Thursday, July 21, 2011

Is Open Source Headed In The Wrong Direction?

Over the time I began writing here, I have made many comments about Open Source projects and have, overall, been a fairly vocal advocate of Open Source Software.  I still feel that open standards and keeping a rich library of open source software is the only way that computer technology can continue to be innovative, particularly in light of the patent frenzy that looms over the computer science and technology community as a whole.  In my line of work I get to work with both commercial (closed-source) and community (open-source) software and, in general, I find that while the commercial software tends to be more polished, the same kinds of bugs and software quality issues exist.  The difference, generally, is that to get the commercial software fixed you first have to convince the company there is a bug, then convince them that the bug is worth their time to fix in a reasonable time period, and if you get that far you may actually see the fruits of your labor in a software update for little or no cost (generally, you end up having to buy a new version or a support contract).  Traditionally Open Source software had a quick turn-around on bug fixes due to the fact that you could, indeed, fix the bug, or someone among a large user community could usually do so.

There are some dirty little secrets, though, festering in the Open Source community that I feel compelled to reveal in the hope that we can reverse the trend.  Note that I am not an OO (Object-Oriented) type-of-person, so what you will see here references procedural software design.  However, I feel that these same issues apply (maybe even more so) to OO classes as they do to subroutine libraries.  That said...

Issue 1:  Poorly Documented Code

If you have a small utility program that does a specific task and is not generally embedded in some other program, then documenting your code is not critical (nice, but not critical).  When I refer to code documentation, I refer to subroutine/class libraries or major OS subsystems that are meant to interface with (or act as an interface for) other software.  What I am finding more and more is that automated utilities are being used to interpret meta-tags in comments and produce documentation, but this really isn't documentation.  These systems produce loads and loads of HTML documents and subroutine descriptions, but don't really show how the subroutine or subsystem is meant to be interfaced with.

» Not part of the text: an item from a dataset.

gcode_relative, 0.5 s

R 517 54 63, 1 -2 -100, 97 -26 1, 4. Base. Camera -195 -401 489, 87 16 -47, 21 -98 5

The example I like to cite often is the Linux D-Bus system, which is an IPC (inter-process communication) system that is meant to allow various software subsystems to talk to each other.  It is meant to replace many IPC methods that are both incompatible and non-interoperable.  Search in Google for "dbus documentation" you may end up at several places.  The de-facto place to start is the site, where the D-Bus specifications are located.  While the introduction to D-Bus in the specifications say that it is "easy to use," I still find the entire description of it so incredibly complex and obtuse that I have still yet to understand how all the pieces fit together, what is going on inside, and most importantly, how and why I would use this rather than trying to roll my own (in actuality, I know why I wouldn't want to "roll my own" -- it's because I wouldn't want to write yet another non-interoperable IPC system!).  However, by the time you've read the third or fourth dot-separated interface definition example, your head begins to spin.  By the time I'm done reading, I don't really have a clue how to write a program that uses a D-Bus interface, nor do I have a really good idea what my responsibilities are in utilizing that system.  Okay, yeah, you've given me an API in several different languages, and maybe even written an example program, but I still don't know, both as a software developer and as a system administrator, what I have to do for the care and feeding of the D-Bus system.

I call this poor documentation not because the people involved didn't attempt to document the code, because they clearly did.  In fact, they wrote a lot.  What's bad is that it is not helpful to me.  It goes through lots and lots of pieces of history about the inner workings, but is not organized such that a system administrator can read a section and understand their responsibilities with respect to D-Bus, and an application developer can read a section and understand the interfaces they need to know with respect to D-Bus, and finally, if i want to hack on the internals of D-Bus, a deep investigation as to how it really works (complete with some diagrams, because pictures really do speak a thousand words).  Instead, all of these are probably documented somehow, but are so jumbled together that it is impossible for these three groups of users to truly understand the system as it applies to their role.

I am not picking on D-Bus alone.  This is the same for many projects - particularly in the Linux world, because of the rapid development taking place.  D-Bus is also not the worst offender either.  There are other libraries or OS interfaces which have little to no documentation at all, so your best bet is to grab source code and try to wrap your brain around what the authors were thinking when they wrote it.  That makes for a very elitist group, and seriously limits who can participate in development.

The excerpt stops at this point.